This story is from February 3, 2016

Cancer myths debunked

Cancer experts set the record straight on the most common cancer lores. Dr Boman Dhabar Medical Oncologist Wockhardt Hospitals, Mumbai Central
Cancer myths debunked
Cancer experts set the record straight on the most common cancer lores. Dr Boman Dhabar Medical Oncologist Wockhardt Hospitals, Mumbai Central
Myth 1: Stress can give you cancer
Blaming your cancer on your inability to cope well with stress is a highly detrimental guilt trip that will only make you feel worse psychologically. There’s no evidence to support that life stressors, such as caring for an ill relative, having an overbearing boss, an abusive relationship or financial difficulties, will cause you to develop cancer, or affect your survival or the recurrence of the disease.
It is found that chronic daily stress may actually impair the synthesis of estrogen, mitigating the hormone’s effect in causing breast cancer and lowering the incidence of the disease in highly stressed women.
Myth 2: Boosting your immune system with supplements will decrease your risk of cancer recurrence
Not so, there is no evidence of an increased incidence of the more common cancers like breast, lung, or colon cancer in transplant patients being treated with immune suppression drugs or patients with AIDS, whose immune systems are already depressed as a result of the disease. And while chemotherapy lowers the immune system, it actually cures many cancers.

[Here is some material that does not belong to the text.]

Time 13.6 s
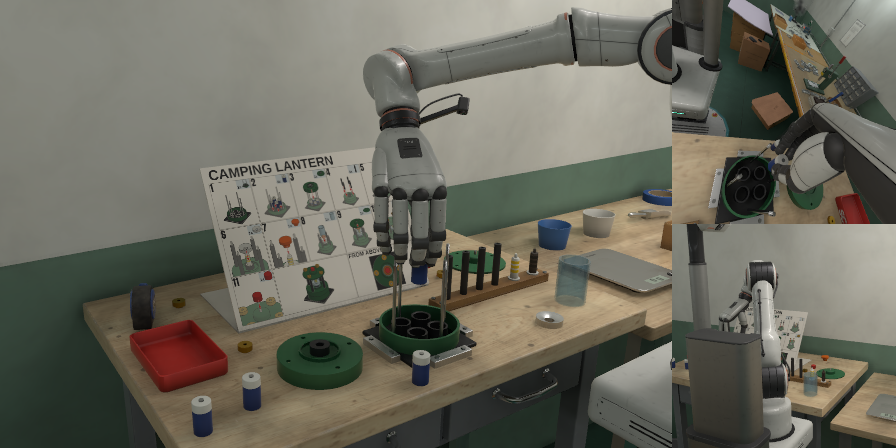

Don’t rely on supplements. Eating whole foods provides a broad range of nutrients and decreases the likelihood of consuming dangerously high levels of any nutrient.

Myth 3: There’s nothing I can do to prevent cancer
Wrong. The first step is to identify aspects of your lifestyle that increase your risk, like smoking, which is responsible for causing about a third of all cancer deaths. The other major risk factor for cancer is the combination of unhealthy diet, overweight and physical inactivity.

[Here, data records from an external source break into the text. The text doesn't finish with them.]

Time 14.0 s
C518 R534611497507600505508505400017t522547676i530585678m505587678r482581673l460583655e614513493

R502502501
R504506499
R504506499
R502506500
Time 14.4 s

Most people know that being overweight or obese increases their risk of diabetes and heart disease, but very few are aware that it increases their risk of developing cancers. Evidence increasingly links obesity to cancer, including lymphoma, myeloma and tumours of the breast, colon, esophagus, gallbladder, kidney, liver, pancreas, and uterus. Excess weight increases levels of insulin, which may fuel colon, pancreatic and prostate cancer, and of estrogen linked to breast and endometrial cancer. And excess energy intake from food may fuel the growth of several cancers.
Lasting weight loss requires not only diet control but also increased physical activity – at least 30 minutes most days of the week. Exercise may help prevent cancer in other ways as well. For example, its ability to lower the insulin level and speed wastes through the gut may reduce colon-cancer risk. And by controlling hormone levels, it may protect against breast and prostate cancer.
Myth 4: Only the young benefit from cancer treatment
The reality is that age itself does not preclude good cancer treatment. Treatment decisions should be based on the number of factors, including the patient’s physical robustness, other illnesses, anticipated active life expectancy, the natural pattern of growth and inherent danger of the cancer, and the likely to impact of treatment. Patients in their 80s or older, who are in good physical shape and who have family histories of longevity, may well benefit from careful selection of surgery, radiotherapy, or chemotherapy for a malignancy that threatens to cut short their lives. The key is to receive multi-disciplinary care.
Myth 5: There’s no point to get the screening tests done because once you find cancer it is rarely cured
Several screening tests are life-saving. The Pap test has helped countless women survive cervical cancer. Mammography can prevent between one-fourth to one-third of deaths from breast cancer by finding tumours when they are smaller and less likely to have spread. Colon cancer screening could prevent more than half of all deaths from this disease because it finds cancers when they are still small and curable. If you have a strong family history of some cancers, such as breast, ovarian and colon, you may need special screening tests or procedures to decrease your risk. Many cancers are curable, particularly when diagnosed at an early stage.